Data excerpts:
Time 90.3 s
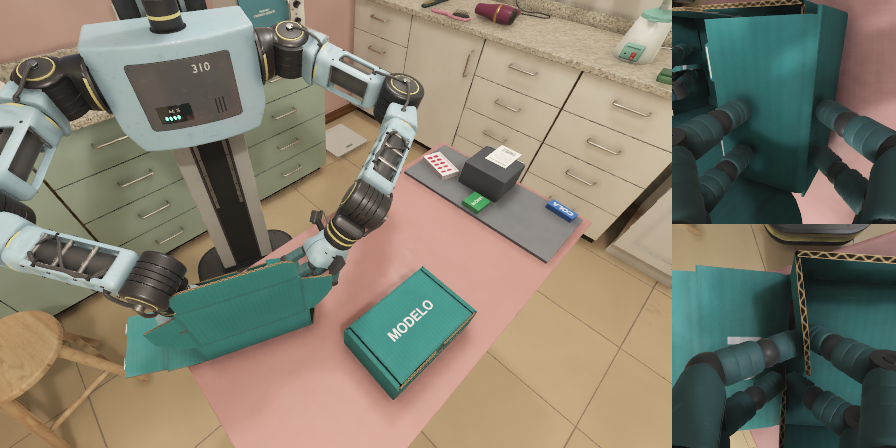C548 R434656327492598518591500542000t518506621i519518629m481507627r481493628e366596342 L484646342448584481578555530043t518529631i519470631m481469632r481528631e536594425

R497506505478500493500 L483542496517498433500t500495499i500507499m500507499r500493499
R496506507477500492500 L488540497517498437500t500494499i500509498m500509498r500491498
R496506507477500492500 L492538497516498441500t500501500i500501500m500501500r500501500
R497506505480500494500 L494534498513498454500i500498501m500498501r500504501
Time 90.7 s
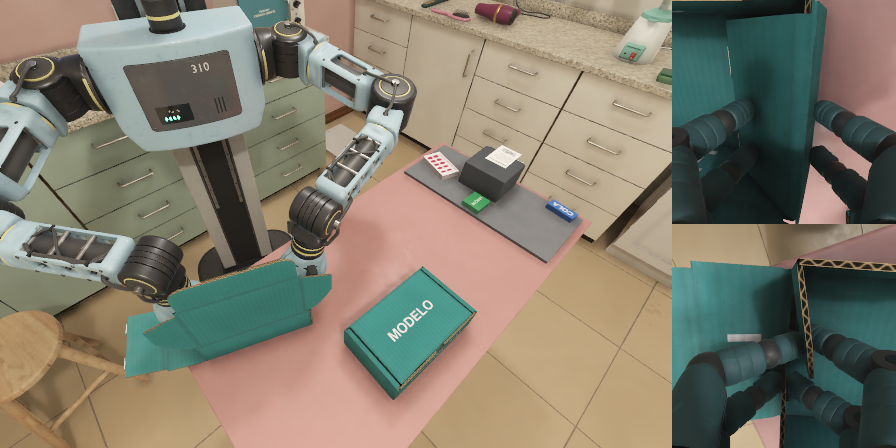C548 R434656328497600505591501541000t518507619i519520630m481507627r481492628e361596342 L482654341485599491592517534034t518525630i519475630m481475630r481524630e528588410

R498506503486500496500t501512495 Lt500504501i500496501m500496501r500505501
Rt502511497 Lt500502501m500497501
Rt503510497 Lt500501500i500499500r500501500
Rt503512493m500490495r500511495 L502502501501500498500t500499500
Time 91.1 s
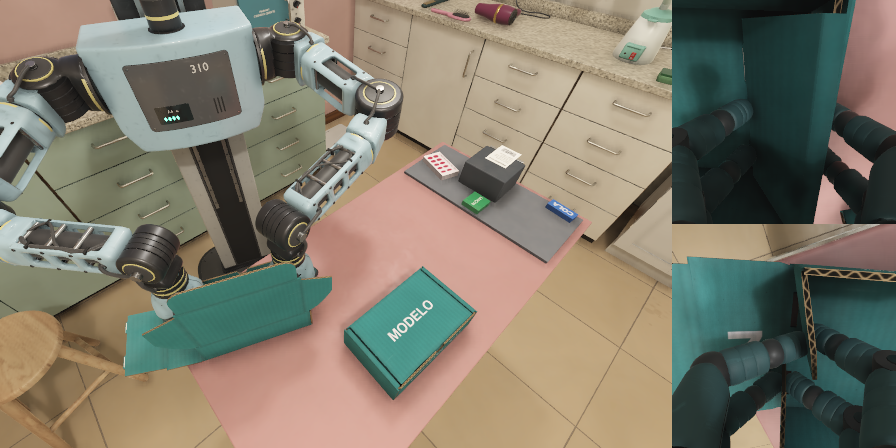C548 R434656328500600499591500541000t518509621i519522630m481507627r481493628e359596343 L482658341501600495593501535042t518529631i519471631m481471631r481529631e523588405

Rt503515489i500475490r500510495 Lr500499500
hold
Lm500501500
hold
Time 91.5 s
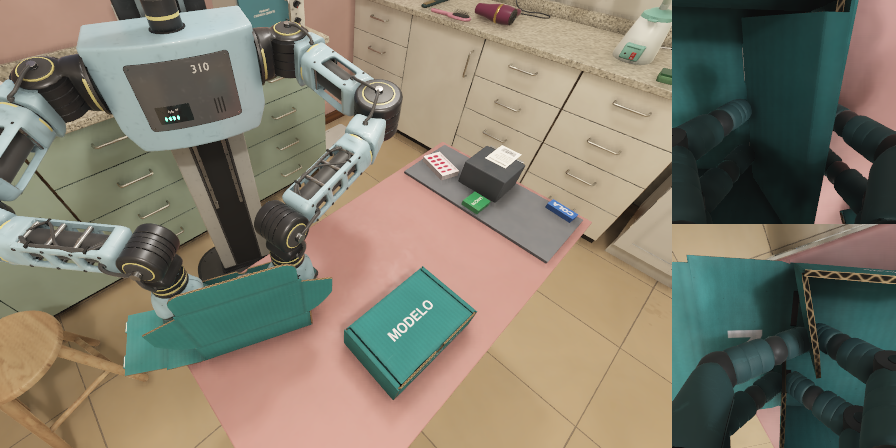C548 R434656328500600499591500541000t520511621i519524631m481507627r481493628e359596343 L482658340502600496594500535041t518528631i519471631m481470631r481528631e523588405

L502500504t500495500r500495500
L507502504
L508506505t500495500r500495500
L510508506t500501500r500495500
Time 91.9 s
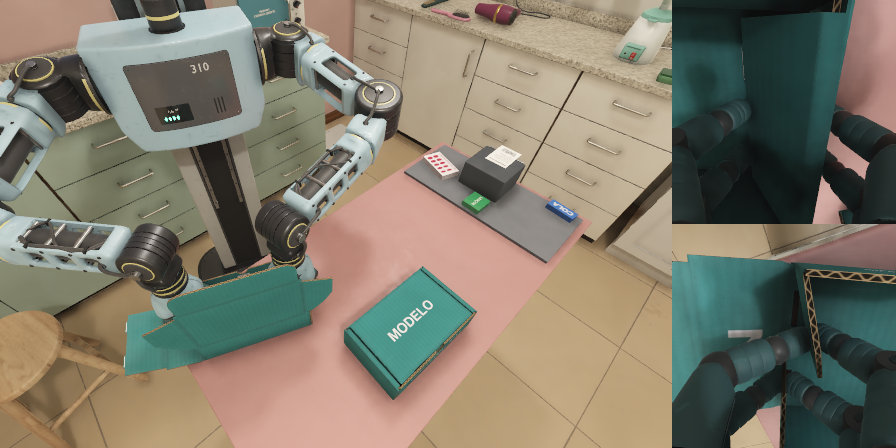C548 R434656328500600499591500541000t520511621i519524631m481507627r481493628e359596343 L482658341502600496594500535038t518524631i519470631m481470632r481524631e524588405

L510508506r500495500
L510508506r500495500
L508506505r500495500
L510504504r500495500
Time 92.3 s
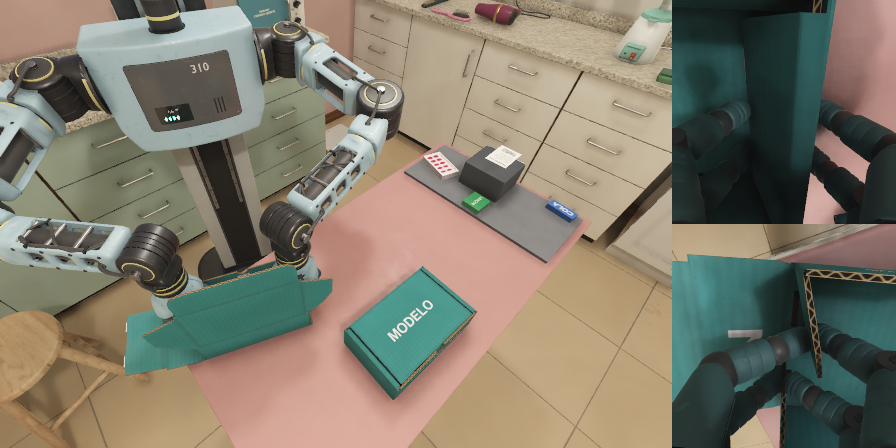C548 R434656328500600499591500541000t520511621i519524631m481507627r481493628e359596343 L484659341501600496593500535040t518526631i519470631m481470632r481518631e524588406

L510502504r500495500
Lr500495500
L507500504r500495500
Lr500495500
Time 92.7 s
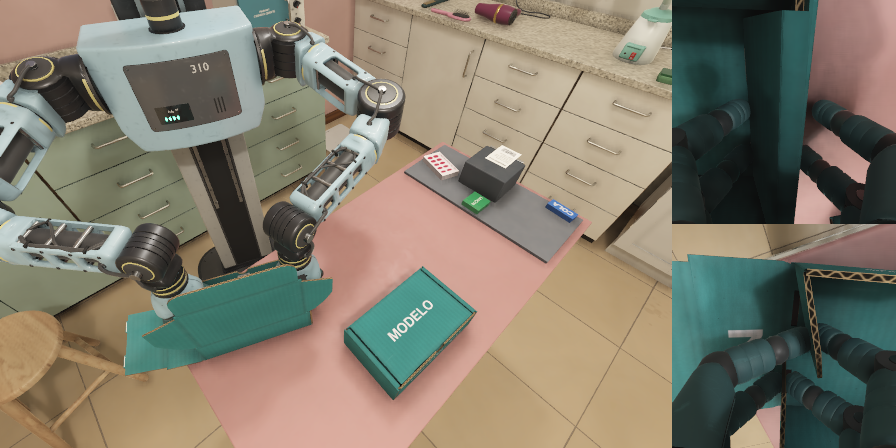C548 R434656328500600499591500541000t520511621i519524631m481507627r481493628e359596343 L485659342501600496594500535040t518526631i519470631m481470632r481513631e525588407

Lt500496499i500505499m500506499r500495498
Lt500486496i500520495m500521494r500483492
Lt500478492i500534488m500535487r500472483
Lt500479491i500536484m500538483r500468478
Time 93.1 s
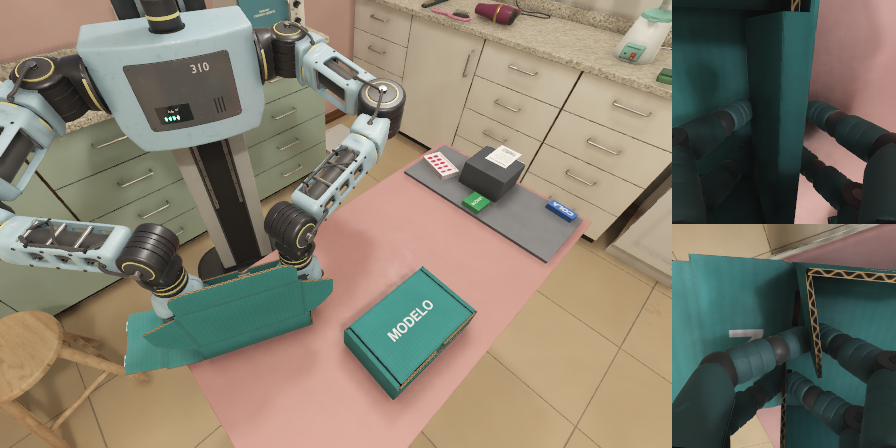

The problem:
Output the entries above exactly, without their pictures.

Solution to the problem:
Time 90.3 s
C548 R434656327492598518591500542000t518506621i519518629m481507627r481493628e366596342 L484646342448584481578555530043t518529631i519470631m481469632r481528631e536594425

R497506505478500493500 L483542496517498433500t500495499i500507499m500507499r500493499
R496506507477500492500 L488540497517498437500t500494499i500509498m500509498r500491498
R496506507477500492500 L492538497516498441500t500501500i500501500m500501500r500501500
R497506505480500494500 L494534498513498454500i500498501m500498501r500504501
Time 90.7 s
C548 R434656328497600505591501541000t518507619i519520630m481507627r481492628e361596342 L482654341485599491592517534034t518525630i519475630m481475630r481524630e528588410

R498506503486500496500t501512495 Lt500504501i500496501m500496501r500505501
Rt502511497 Lt500502501m500497501
Rt503510497 Lt500501500i500499500r500501500
Rt503512493m500490495r500511495 L502502501501500498500t500499500
Time 91.1 s
C548 R434656328500600499591500541000t518509621i519522630m481507627r481493628e359596343 L482658341501600495593501535042t518529631i519471631m481471631r481529631e523588405

Rt503515489i500475490r500510495 Lr500499500
hold
Lm500501500
hold
Time 91.5 s
C548 R434656328500600499591500541000t520511621i519524631m481507627r481493628e359596343 L482658340502600496594500535041t518528631i519471631m481470631r481528631e523588405

L502500504t500495500r500495500
L507502504
L508506505t500495500r500495500
L510508506t500501500r500495500
Time 91.9 s
C548 R434656328500600499591500541000t520511621i519524631m481507627r481493628e359596343 L482658341502600496594500535038t518524631i519470631m481470632r481524631e524588405

L510508506r500495500
L510508506r500495500
L508506505r500495500
L510504504r500495500
Time 92.3 s
C548 R434656328500600499591500541000t520511621i519524631m481507627r481493628e359596343 L484659341501600496593500535040t518526631i519470631m481470632r481518631e524588406

L510502504r500495500
Lr500495500
L507500504r500495500
Lr500495500
Time 92.7 s
C548 R434656328500600499591500541000t520511621i519524631m481507627r481493628e359596343 L485659342501600496594500535040t518526631i519470631m481470632r481513631e525588407

Lt500496499i500505499m500506499r500495498
Lt500486496i500520495m500521494r500483492
Lt500478492i500534488m500535487r500472483
Lt500479491i500536484m500538483r500468478
Time 93.1 s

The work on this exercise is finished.